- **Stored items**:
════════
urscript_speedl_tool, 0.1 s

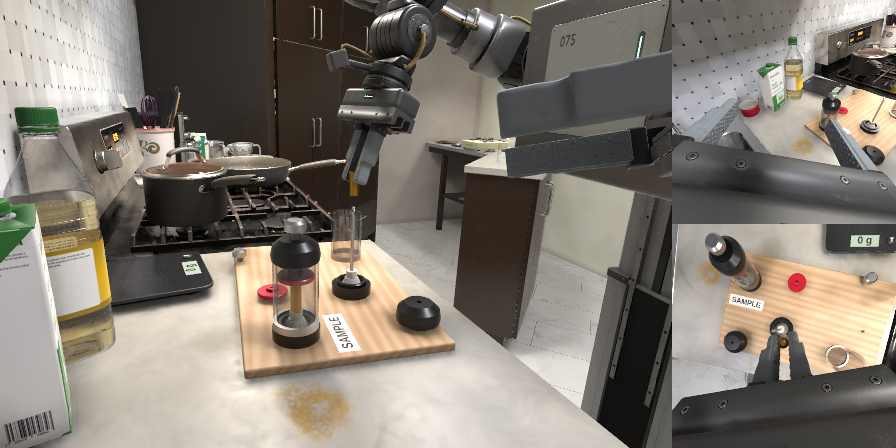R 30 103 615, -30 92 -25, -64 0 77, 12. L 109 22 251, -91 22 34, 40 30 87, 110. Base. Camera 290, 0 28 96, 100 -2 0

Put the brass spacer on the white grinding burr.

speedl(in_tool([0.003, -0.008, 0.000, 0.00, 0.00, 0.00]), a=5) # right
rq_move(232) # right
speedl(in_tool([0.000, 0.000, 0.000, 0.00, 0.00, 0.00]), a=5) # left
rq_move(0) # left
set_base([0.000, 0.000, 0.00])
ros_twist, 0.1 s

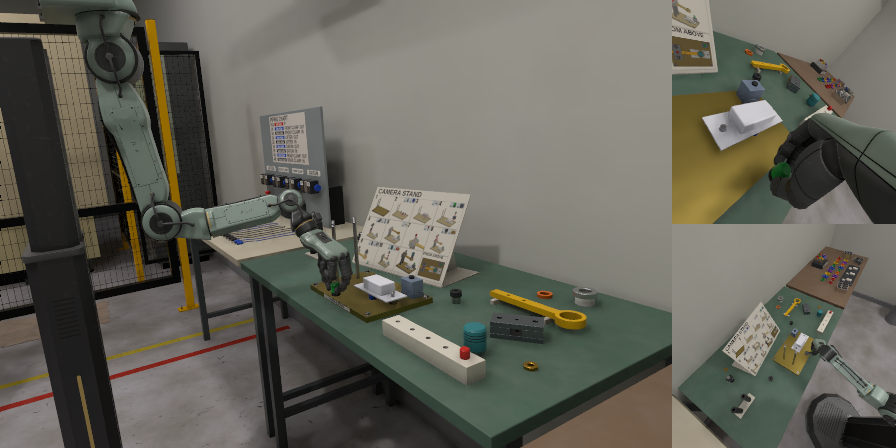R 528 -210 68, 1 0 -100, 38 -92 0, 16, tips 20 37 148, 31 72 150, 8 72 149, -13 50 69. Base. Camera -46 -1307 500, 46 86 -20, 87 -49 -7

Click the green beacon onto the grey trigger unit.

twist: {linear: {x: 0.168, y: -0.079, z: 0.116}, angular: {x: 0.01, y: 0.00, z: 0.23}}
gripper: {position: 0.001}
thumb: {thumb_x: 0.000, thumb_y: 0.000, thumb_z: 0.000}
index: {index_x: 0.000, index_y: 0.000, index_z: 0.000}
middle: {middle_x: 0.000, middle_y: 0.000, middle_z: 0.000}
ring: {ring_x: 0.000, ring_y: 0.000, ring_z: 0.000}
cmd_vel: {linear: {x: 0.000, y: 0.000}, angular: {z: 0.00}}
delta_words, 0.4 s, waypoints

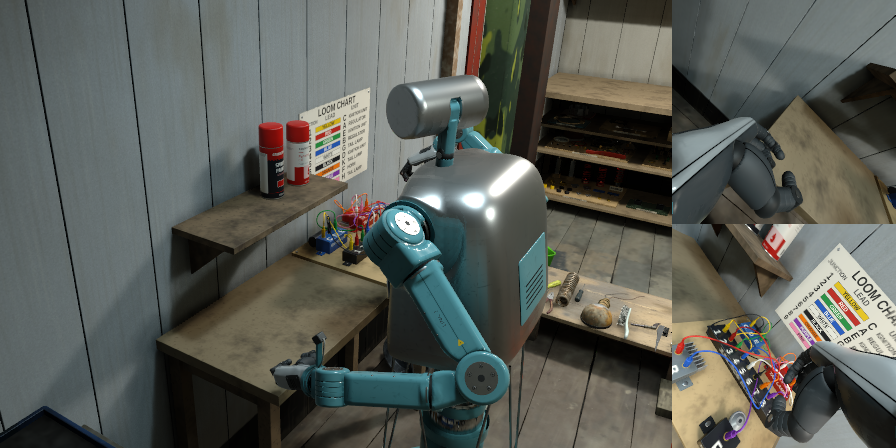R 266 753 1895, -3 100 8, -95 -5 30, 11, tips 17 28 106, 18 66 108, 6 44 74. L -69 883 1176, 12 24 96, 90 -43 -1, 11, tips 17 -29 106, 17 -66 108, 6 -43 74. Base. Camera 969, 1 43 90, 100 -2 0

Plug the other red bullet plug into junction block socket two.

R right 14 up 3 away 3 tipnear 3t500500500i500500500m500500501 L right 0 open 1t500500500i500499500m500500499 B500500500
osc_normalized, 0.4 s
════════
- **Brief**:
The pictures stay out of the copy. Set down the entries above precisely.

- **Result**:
urscript_speedl_tool, 0.1 s

R 30 103 615, -30 92 -25, -64 0 77, 12. L 109 22 251, -91 22 34, 40 30 87, 110. Base. Camera 290, 0 28 96, 100 -2 0

Put the brass spacer on the white grinding burr.

speedl(in_tool([0.003, -0.008, 0.000, 0.00, 0.00, 0.00]), a=5) # right
rq_move(232) # right
speedl(in_tool([0.000, 0.000, 0.000, 0.00, 0.00, 0.00]), a=5) # left
rq_move(0) # left
set_base([0.000, 0.000, 0.00])
ros_twist, 0.1 s

R 528 -210 68, 1 0 -100, 38 -92 0, 16, tips 20 37 148, 31 72 150, 8 72 149, -13 50 69. Base. Camera -46 -1307 500, 46 86 -20, 87 -49 -7

Click the green beacon onto the grey trigger unit.

twist: {linear: {x: 0.168, y: -0.079, z: 0.116}, angular: {x: 0.01, y: 0.00, z: 0.23}}
gripper: {position: 0.001}
thumb: {thumb_x: 0.000, thumb_y: 0.000, thumb_z: 0.000}
index: {index_x: 0.000, index_y: 0.000, index_z: 0.000}
middle: {middle_x: 0.000, middle_y: 0.000, middle_z: 0.000}
ring: {ring_x: 0.000, ring_y: 0.000, ring_z: 0.000}
cmd_vel: {linear: {x: 0.000, y: 0.000}, angular: {z: 0.00}}
delta_words, 0.4 s, waypoints

R 266 753 1895, -3 100 8, -95 -5 30, 11, tips 17 28 106, 18 66 108, 6 44 74. L -69 883 1176, 12 24 96, 90 -43 -1, 11, tips 17 -29 106, 17 -66 108, 6 -43 74. Base. Camera 969, 1 43 90, 100 -2 0

Plug the other red bullet plug into junction block socket two.

R right 14 up 3 away 3 tipnear 3t500500500i500500500m500500501 L right 0 open 1t500500500i500499500m500500499 B500500500
osc_normalized, 0.4 s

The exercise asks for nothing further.